CSP is estimated to have Arctic Island marketable natural gas interests of approximately 927 billion cubic feet equivalent (bcfe), net to CSP, based on available information and CSP's internal estimates. CSP also holds conventional natural gas reserves in southern Yukon and northern British Columbia, currently producing 6 million cubic feet per day, which Canadian Oil Sands intends to sell. The value of these conventional gas reserves, together with CSP's approximately $20 million of working capital, represent roughtly one-half of the company's value, resulting in a net cost for the acquisition of the Arctic gas resource of about $0.10 per thousand cubic feet.
Under its agreement with CSP, Canadian Oil Sands is entitled to receive a break fee of approximately 4 percent of the value of the transaction in certain circumstances, including if CSP enters into an agreement with another party for a takeover of CSP or if the CSP board of directors recommends that its shareholders deposit their shares in favour of another takeover proposal.
This strategic acquisition provides Canadian Oil Sands with a unique opportunity to secure a large, long-life natural gas resource to reduce the risk of significant future natural gas price increase impacts on its Syncrude oil sands production. On a macro-basis, CSP's best estimate of 927 bcfe of natural gas represents the Trust's expected natural gas requirements to produce its share of light, sweet crude oil at post-Stage 3 productive capacity rates for approximately 25 years, thereby providing a long-term hedge against any significant increases in natural gas prices in the long-term.
"For about the equivalent of one month's funds from operations, we are acquiring a frontier gas resource that we believe is equivalent to about 25 years of our natural gas consumption at Syncrude," said Canadian Oil Sands President and CEO, Marcel Coutu. "While creating a hedge against rising natural gas prices, this acquisition also provides us with the opportunity to participate in the development of another long-life energy resource in the future."
Mr. Coutu adds: "CSP's Arctic interests are comprised mostly of carried interests that can be maintained and developed without having to provide any significant capital. The carried interests may also be converted at CSP's option into direct working interests at any time and without penalty upon payment of the cumulative carry amount."
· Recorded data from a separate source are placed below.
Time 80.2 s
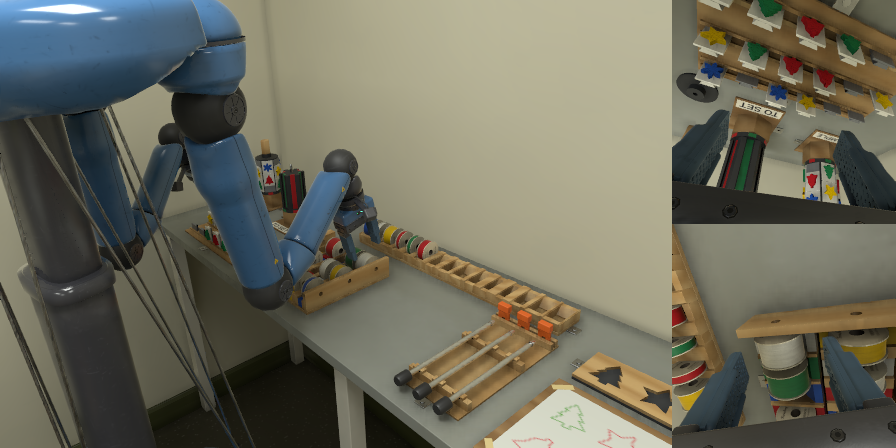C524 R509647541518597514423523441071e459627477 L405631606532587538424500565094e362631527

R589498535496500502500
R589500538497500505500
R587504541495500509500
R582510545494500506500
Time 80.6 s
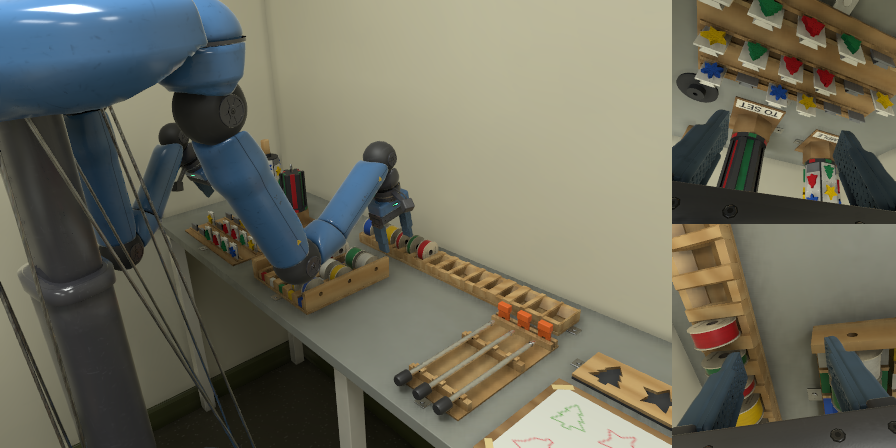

Canadian Oil Sands presently intends to finance the acquisition entirely with bank debt and funds from operations. The acquisition will not impact current distribution levels nor the Trust's plans to continue to follow its distribution strategy with the expectation that this transaction will have only a modest impact on the Trust's debt target time horizon. The Trust has indicated it plans to reduce its net debt to about $1.2 billion before considering further increases to its distributions.
The agreement with CSP provides that CSP must give Canadian Oil Sands 72 hours prior notice of any superior takeover proposal with another party that CSP wishes to accept before entering into any binding agreement with that party. Canadian Oil Sands has the right to match any superior takeover proposal in which event CSP may not accept the proposal from the other party. If Canadian Oil Sands does not match the other proposal, CSP must deposit the break fee with Canadian Oil Sands' counsel before entering into a binding agreement with the other party.
RBC Capital Markets acted as financial advisors to Canadian Oil Sands in this transaction.
Canadian Oil Sands Trust is an open-ended investment trust that generates income from its indirect 35.49-percent working interest in the Syncrude Joint Venture. The trust has approximately 466 million units outstanding, which trade on the Toronto Stock Exchange under the symbol COS.UN. The Trust is managed by Canadian Oil Sands Limited.